Her curiosity with regard to life spread to her benevolences, which often took somewhat the form of voyages of discovery. Among these her weekly excursion to the London Hospital, in all weathers and in every kind of cheap conveyance, was prominent. I have to confess that I preferred that a visit to her should not be immediately prefaced by one of these adventures among the "pore dear things" at the hospital, because that was sure to mean the recital of some gruesome operation she had heard of, or the details of some almost equally gruesome cure. She enjoyed the whole experience in a way which is blank to the professional humanitarian, but I suspect the "pore dear things" appreciated her listening smile and sympathetic worldliness much more than they would have done the admonitions of a more conscious philanthropist.

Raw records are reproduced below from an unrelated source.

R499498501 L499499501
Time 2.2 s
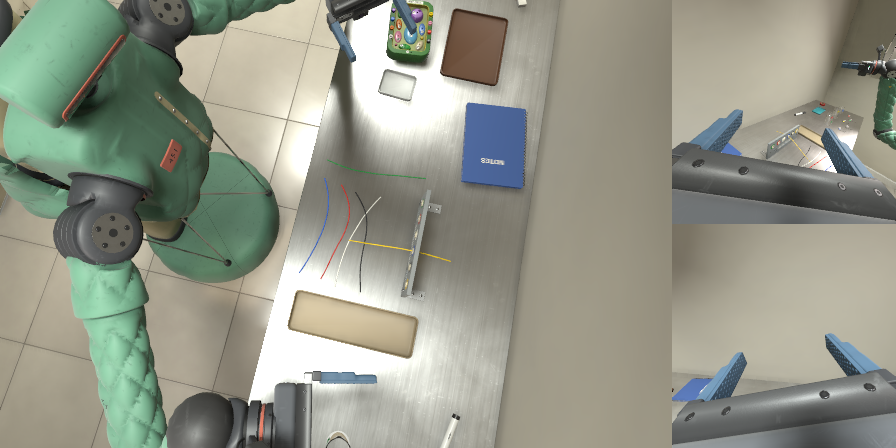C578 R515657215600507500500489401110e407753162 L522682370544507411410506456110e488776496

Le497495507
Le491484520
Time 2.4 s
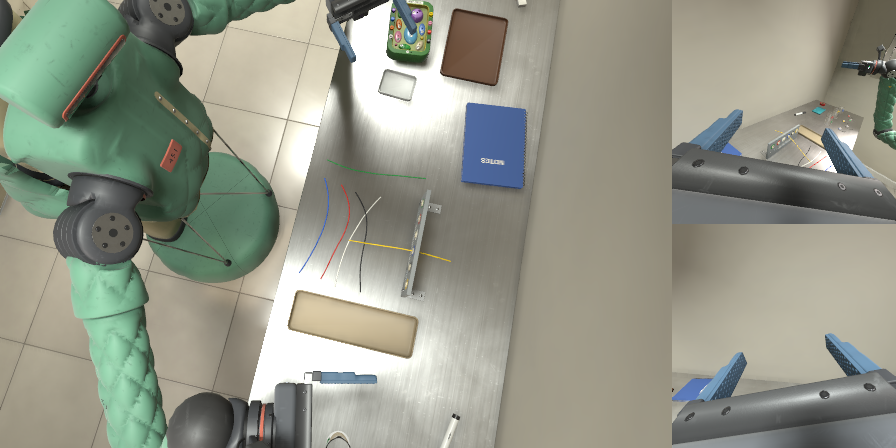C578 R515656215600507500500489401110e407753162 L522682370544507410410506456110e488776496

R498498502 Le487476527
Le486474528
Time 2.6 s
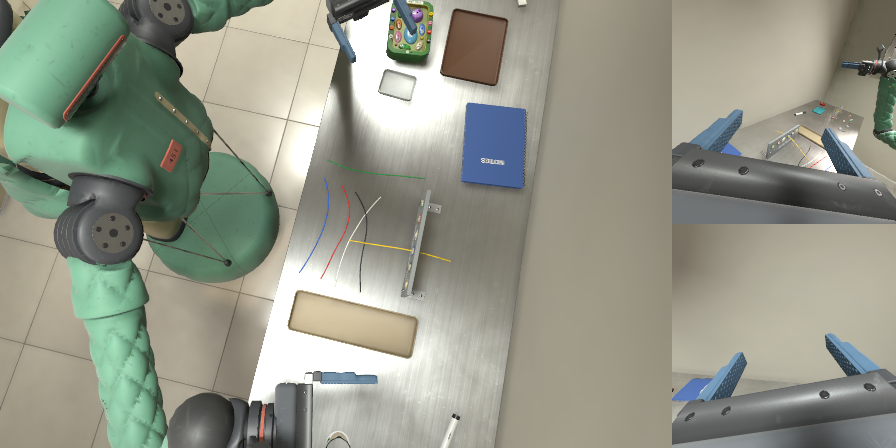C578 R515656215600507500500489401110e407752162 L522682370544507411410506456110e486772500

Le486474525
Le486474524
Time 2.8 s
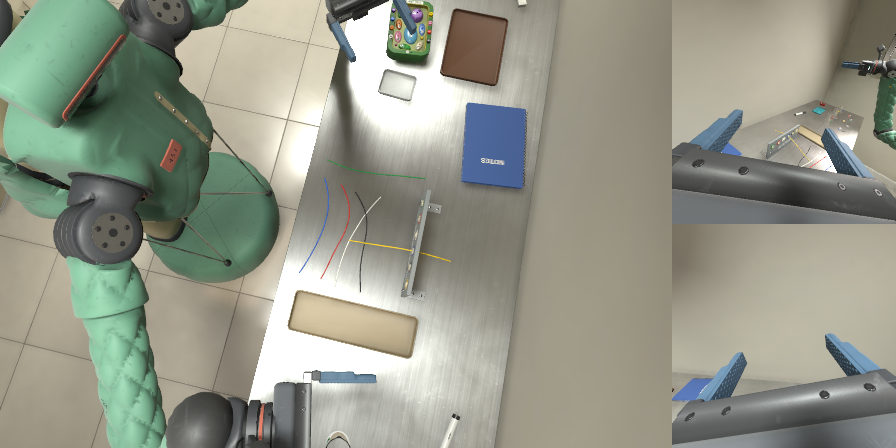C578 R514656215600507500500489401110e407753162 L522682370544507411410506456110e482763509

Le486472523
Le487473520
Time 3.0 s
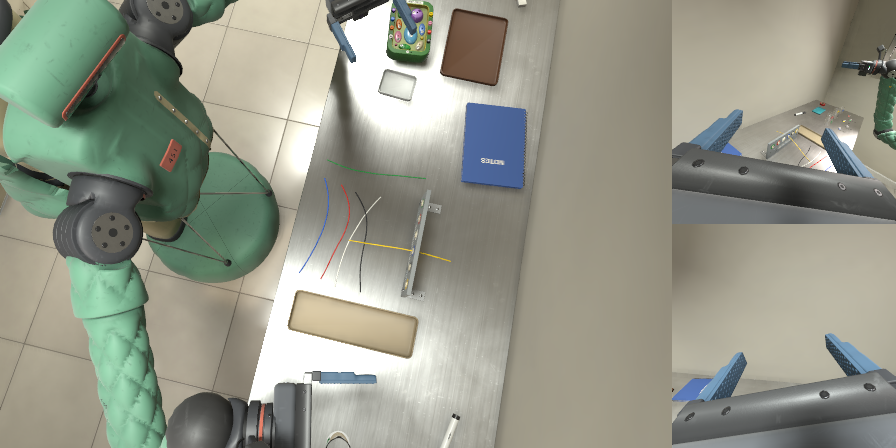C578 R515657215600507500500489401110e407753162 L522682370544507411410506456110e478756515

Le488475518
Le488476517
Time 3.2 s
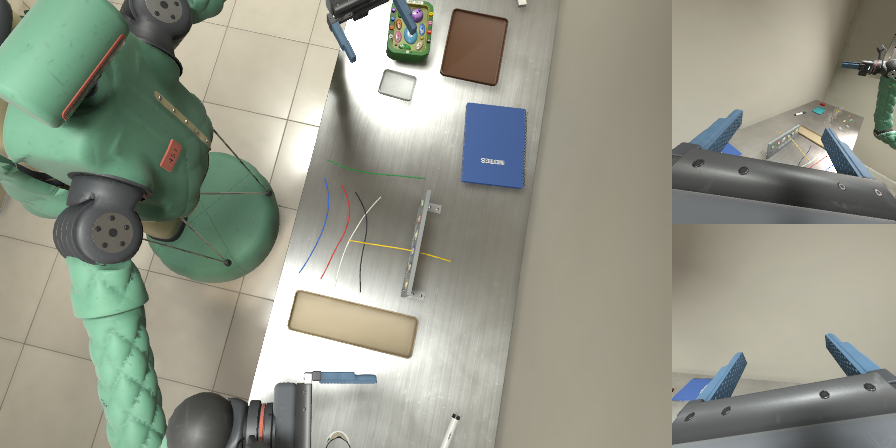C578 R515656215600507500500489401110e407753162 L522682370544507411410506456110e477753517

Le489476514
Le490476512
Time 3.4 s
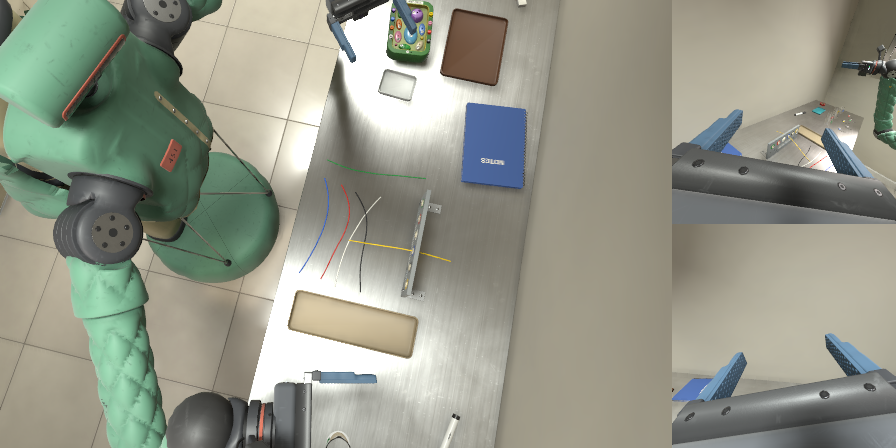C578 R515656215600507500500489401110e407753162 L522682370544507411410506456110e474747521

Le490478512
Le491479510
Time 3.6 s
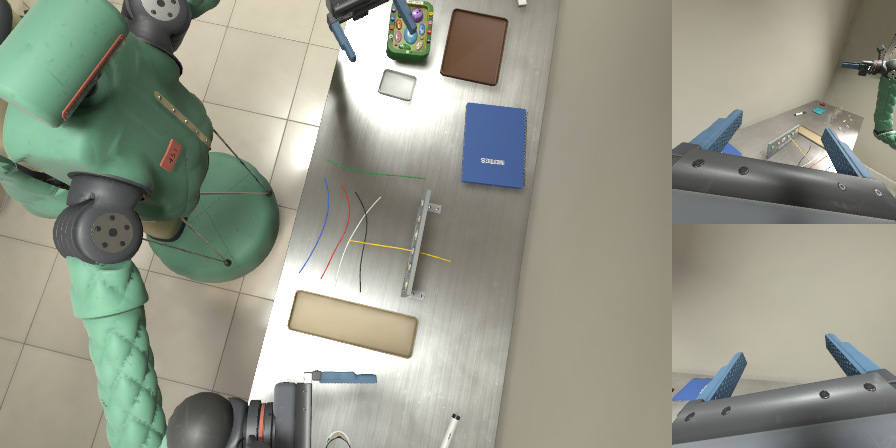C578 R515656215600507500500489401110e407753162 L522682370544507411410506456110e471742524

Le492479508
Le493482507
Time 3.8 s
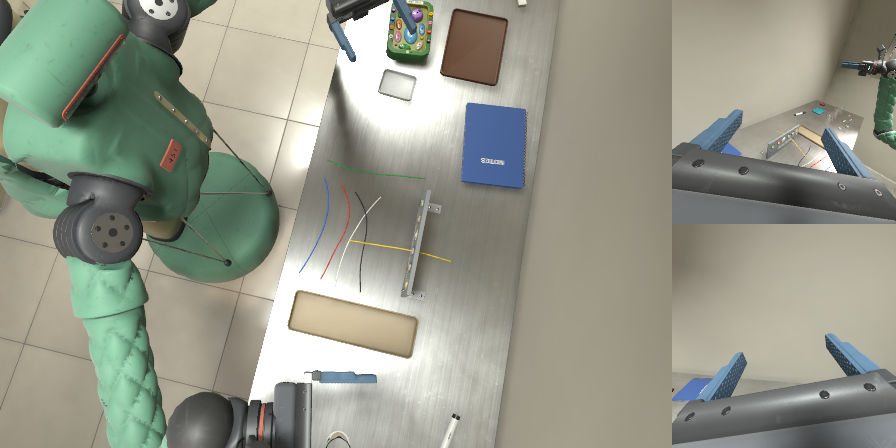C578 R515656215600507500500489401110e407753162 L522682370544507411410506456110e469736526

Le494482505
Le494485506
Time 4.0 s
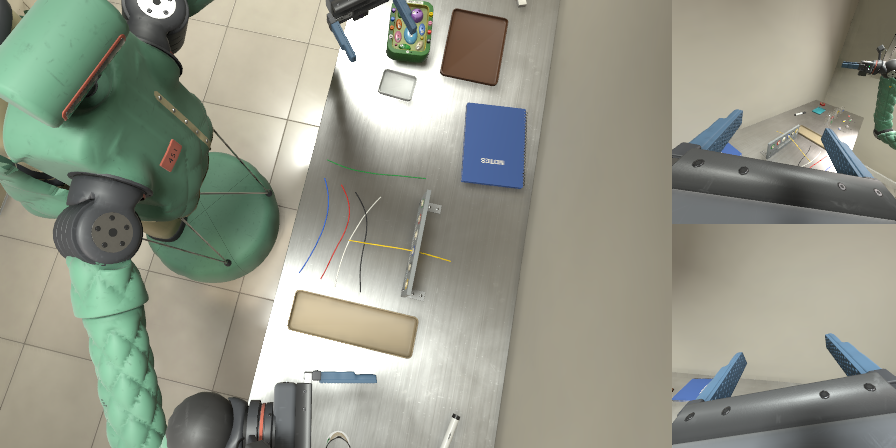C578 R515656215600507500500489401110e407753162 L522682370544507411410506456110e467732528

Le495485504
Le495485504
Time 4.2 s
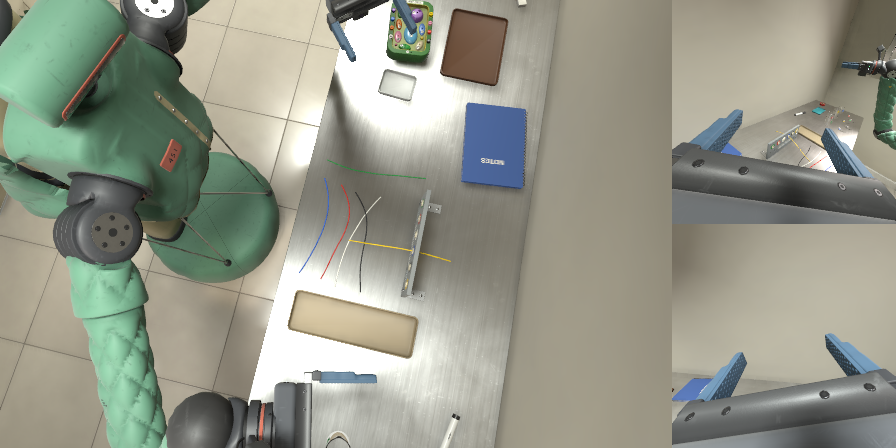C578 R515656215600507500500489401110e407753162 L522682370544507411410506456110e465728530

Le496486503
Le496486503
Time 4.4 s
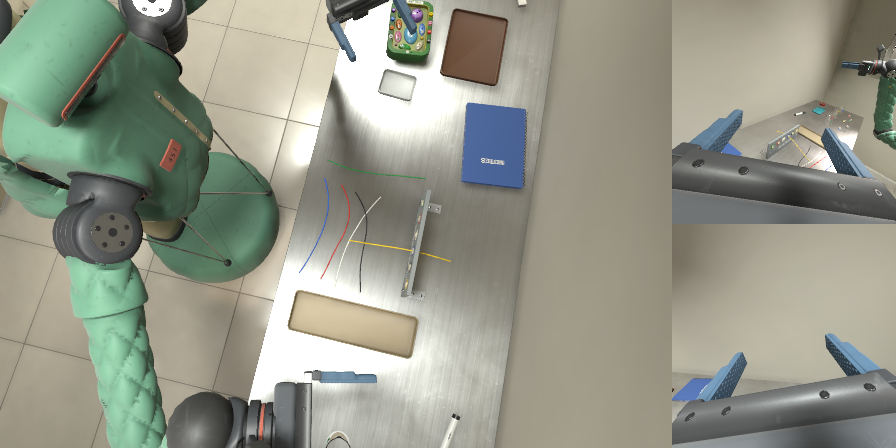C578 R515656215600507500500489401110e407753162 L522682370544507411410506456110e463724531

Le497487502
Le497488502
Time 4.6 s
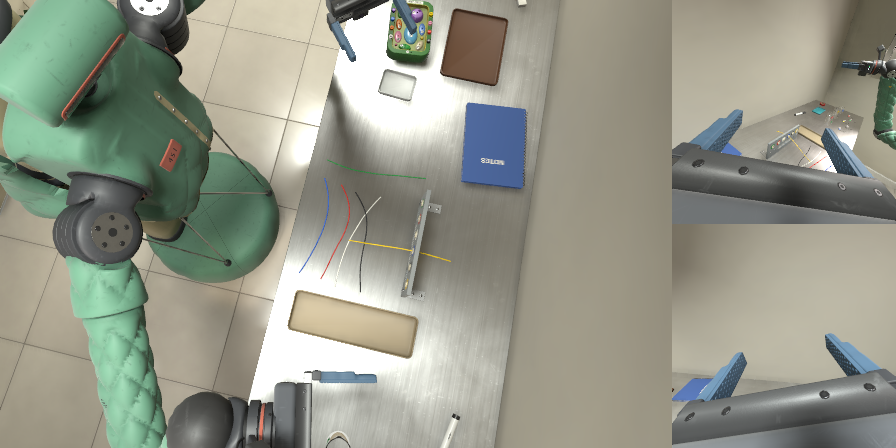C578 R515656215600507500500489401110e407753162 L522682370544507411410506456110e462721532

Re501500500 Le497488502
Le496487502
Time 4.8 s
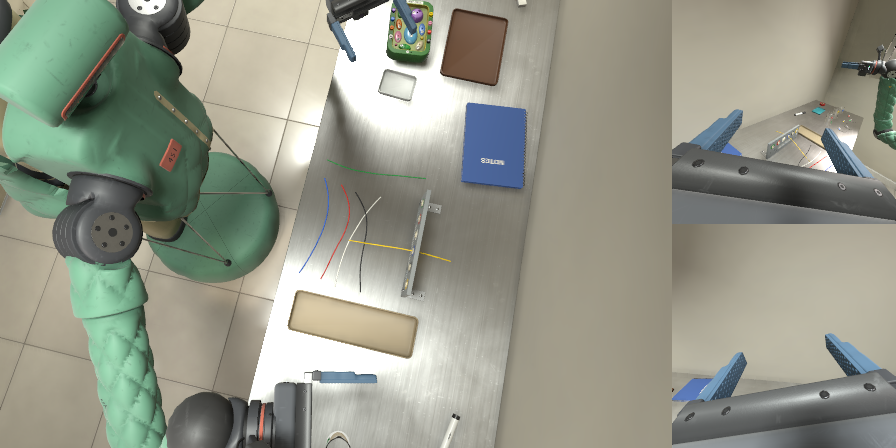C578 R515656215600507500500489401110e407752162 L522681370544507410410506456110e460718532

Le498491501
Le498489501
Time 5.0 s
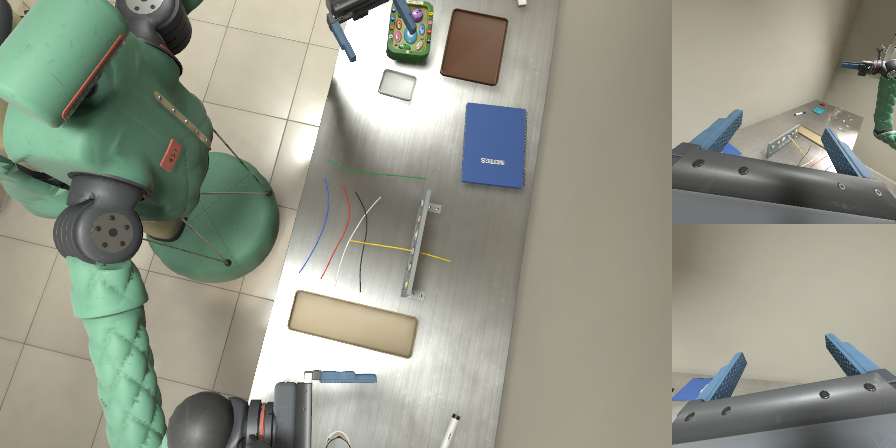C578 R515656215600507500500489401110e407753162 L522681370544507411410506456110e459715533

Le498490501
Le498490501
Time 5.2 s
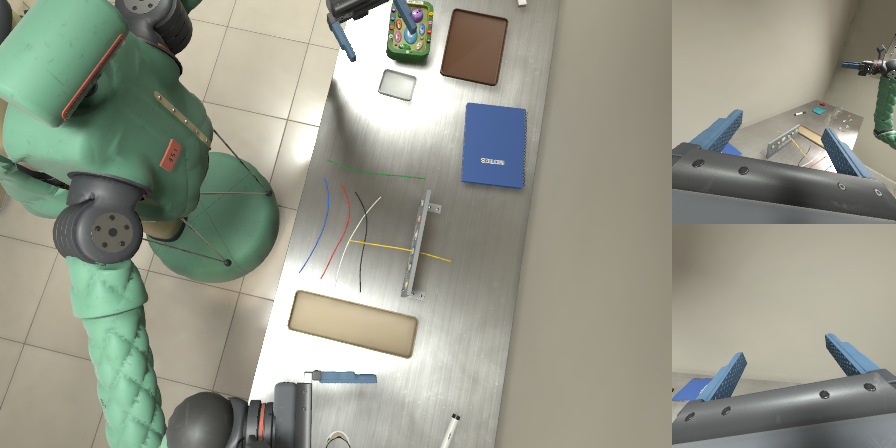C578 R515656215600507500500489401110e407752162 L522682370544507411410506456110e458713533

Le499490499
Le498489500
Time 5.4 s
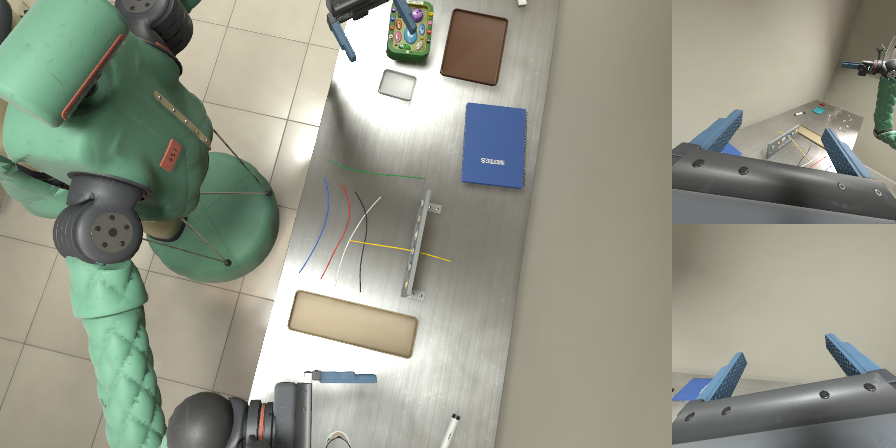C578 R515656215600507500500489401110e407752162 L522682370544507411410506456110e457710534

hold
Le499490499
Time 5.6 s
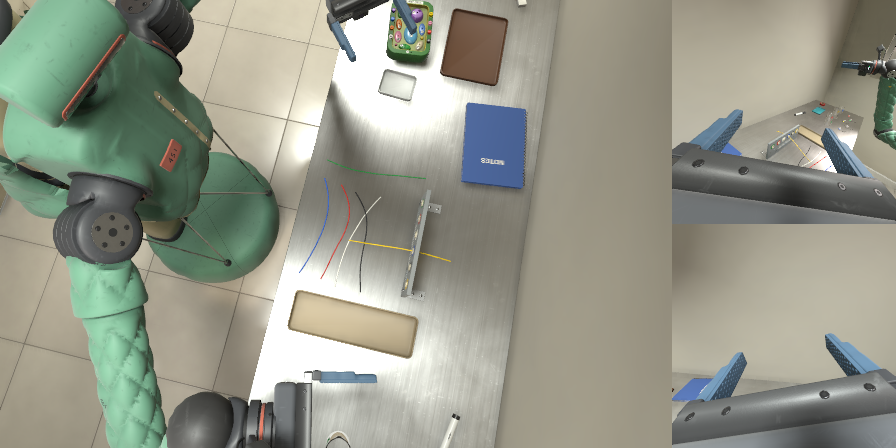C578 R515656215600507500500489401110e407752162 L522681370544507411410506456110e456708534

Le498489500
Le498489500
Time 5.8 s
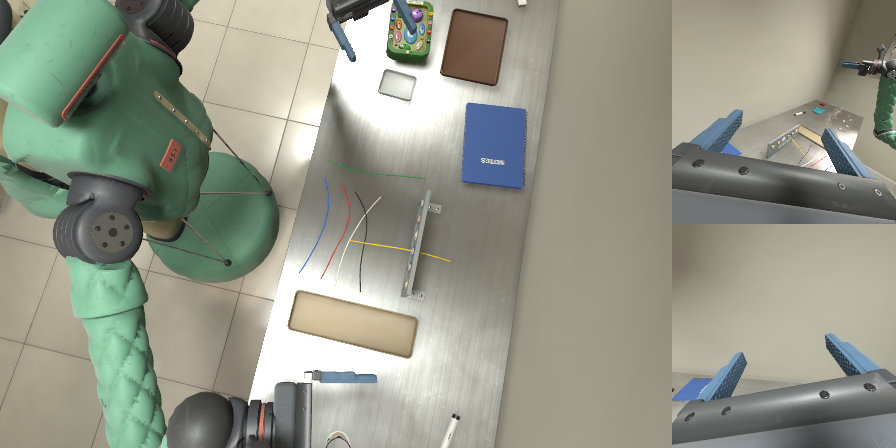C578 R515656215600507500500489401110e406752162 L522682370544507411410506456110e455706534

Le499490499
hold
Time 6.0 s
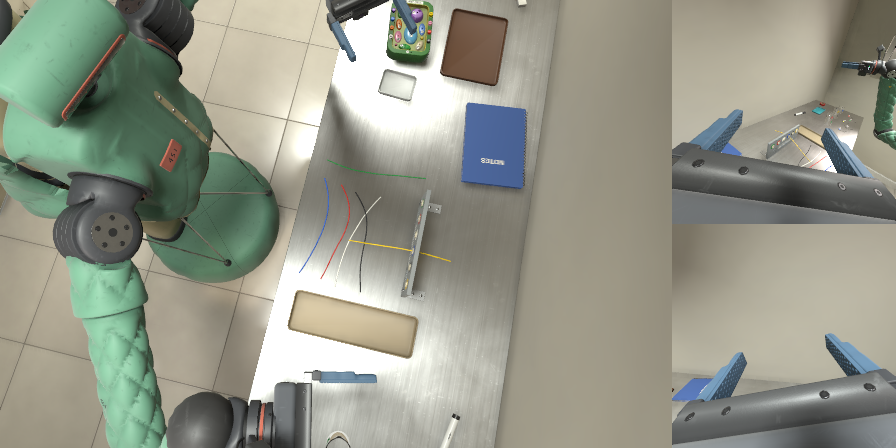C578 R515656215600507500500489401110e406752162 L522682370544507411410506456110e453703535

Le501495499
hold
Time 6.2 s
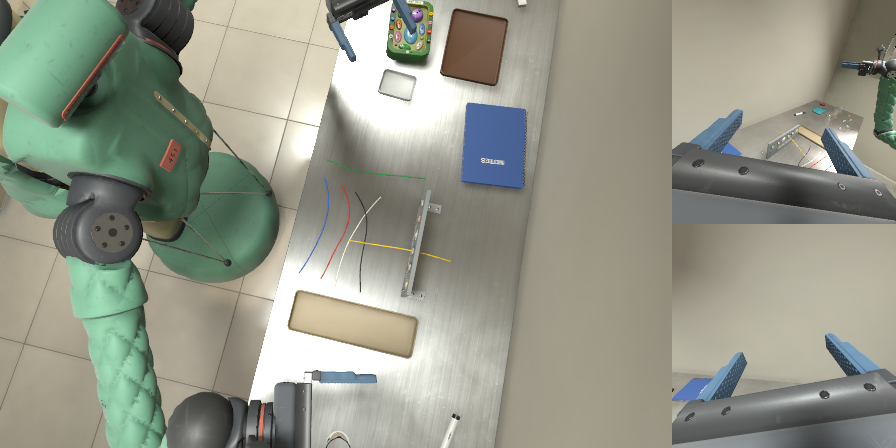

And, indeed, in retrospect, it is her kindliness that shines forth. She followed all that her friends did, everything that happened to those who were close to them. She liked always to receive the tribute of what she called my "literary efforts," and was ruthlessly sharp in observing announcements of them: "Publishing again, and of course no copy for poor old me," when not a volume had yet left the binders. She took up absurd little phrases with delightful camaraderie; I have forgotten why at one time she took to signing herself "Your Koh-i-Noor," and wrote: "If I can hope to be the Koh-i-Noor of Mrs. Gosse's party, I shall be sure to come on Monday." One might go on indefinitely reviving these memories of her random humour and kindly whimsicality. But I close on a word of tenderer gravity, which I am sure will affect you. She had been a little tyrannical, as usual, and perhaps thought the tone of her persiflage rather excessive; a few hours later came a second note, which began: "You have made my life happier for me these last years—you, and Lady Airlie, and dearest Winifred." From her who never gave way to sentimentality in any form, and who prided herself on being as rigid as a nut-cracker, this was worth all the protestations of some more ebullient being. And there, dear Lady Burghclere, I must leave this poor sketch for such approval as you can bring yourself to give it.